Bien qu’il ne s’inscrive pas parmi les lecteurs fidèles et enthousiastes du Journal, et que la lecture ne lui importe que pour satisfaire à ses nécessités, l’avocat avoue être entouré d’amis qui le lisent et qui lui font parvenir ce qui nourrit son intérêt personnel. La diffusion et le succès de la feuille de Paris sont tels, que même ceux qui ne le lisent pas sont soumis à une espèce de lecture passive, faite de récits qui circulent dans les cercles qu’ils fréquentent et de lectures occasionnelles, induites par leur entourage. Les deux modes de lecture du Journal se trouvent résumés, de manière comique, dans une lettre relatant le conflit d’un couple parisien dont la femme est éprise de théâtre, et donc des chroniques théâtrales du Journal de Paris, et dont le mari exaspéré consent à devenir souscripteur de la feuille, pourvu qu’il ne soit pas obligé de le lire :

‘Je suis un bon Parisien, par conséquent un bon mari. Envoyez-moi, s’il vous plaît, votre Journal. Pour moi, je ne lis que mes Lettres et le menu de mon dîner, je vous avoue bonnement que j’avais cru pouvoir m’en passer ; mais on m’assure que non, et je veux bien le payer, pourvu que je ne sois pas obligé de le lire (…)555.’

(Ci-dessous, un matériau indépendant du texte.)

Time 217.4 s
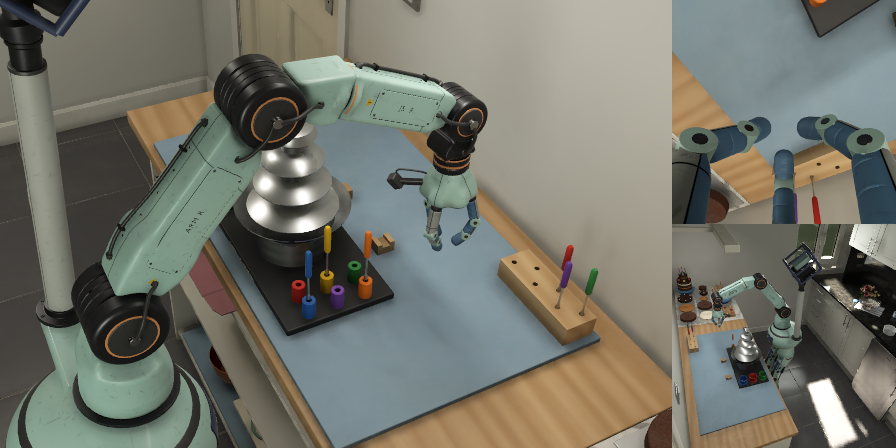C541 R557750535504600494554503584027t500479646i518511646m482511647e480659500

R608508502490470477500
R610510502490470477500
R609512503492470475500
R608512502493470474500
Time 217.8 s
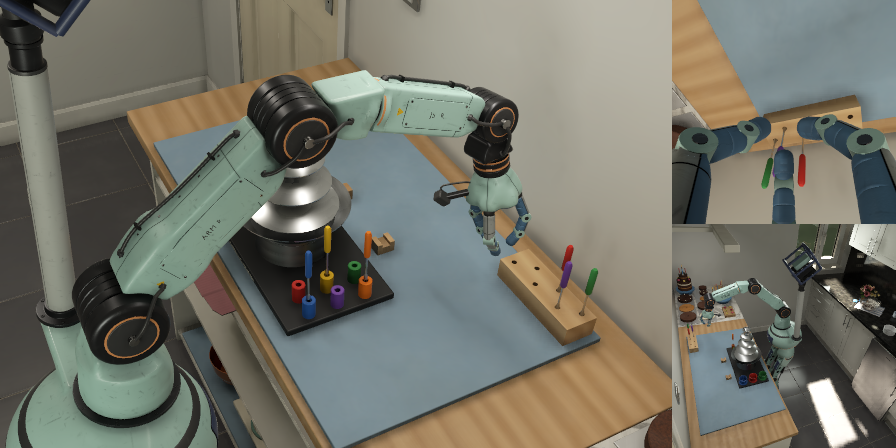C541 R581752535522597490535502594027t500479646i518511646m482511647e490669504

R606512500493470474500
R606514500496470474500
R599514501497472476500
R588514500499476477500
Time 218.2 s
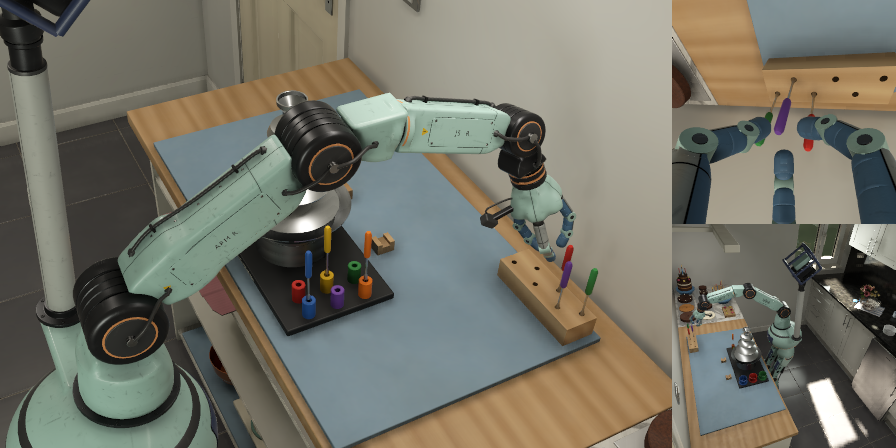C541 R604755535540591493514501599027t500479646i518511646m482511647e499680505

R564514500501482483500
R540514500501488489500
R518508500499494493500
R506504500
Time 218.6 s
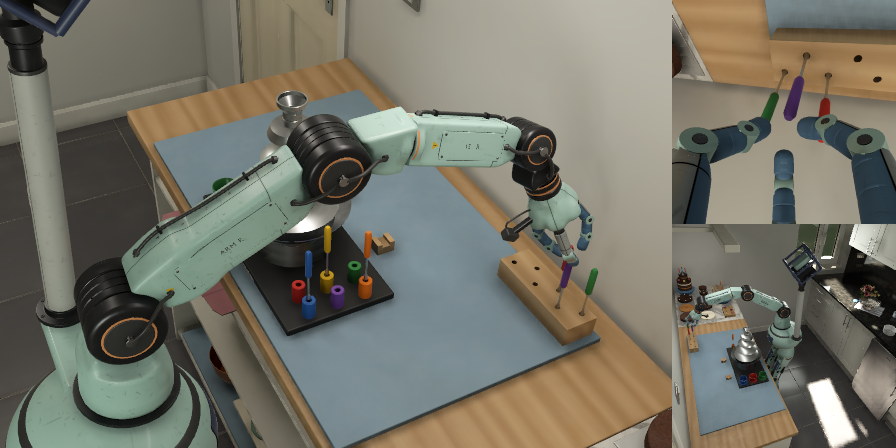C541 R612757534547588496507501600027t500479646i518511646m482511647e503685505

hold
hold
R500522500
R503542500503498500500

Même ceux qui lisent peu ou nullement ont le moyen ou l’occasion d’avoir accès au contenu du Journal, et finalement de s’y adresser directement. “Pierre Marchant”, qui a sauvé plusieurs personnes de la noyade, déjà présent par le récit de sa bravoure dans les pages du Journal, s’y adresse pour dénoncer un imposteur qui a pris son nom dans un article précédemment publié par le quotidien. Il admet d’emblée que sa lecture du Journal se fait par intermédiation : “‘ Je ne lis votre Journal, je ne sais pas même lire comme il faut ; mais celui du 14 de ce mois m’a été lu en ce qui me concerne ’”556.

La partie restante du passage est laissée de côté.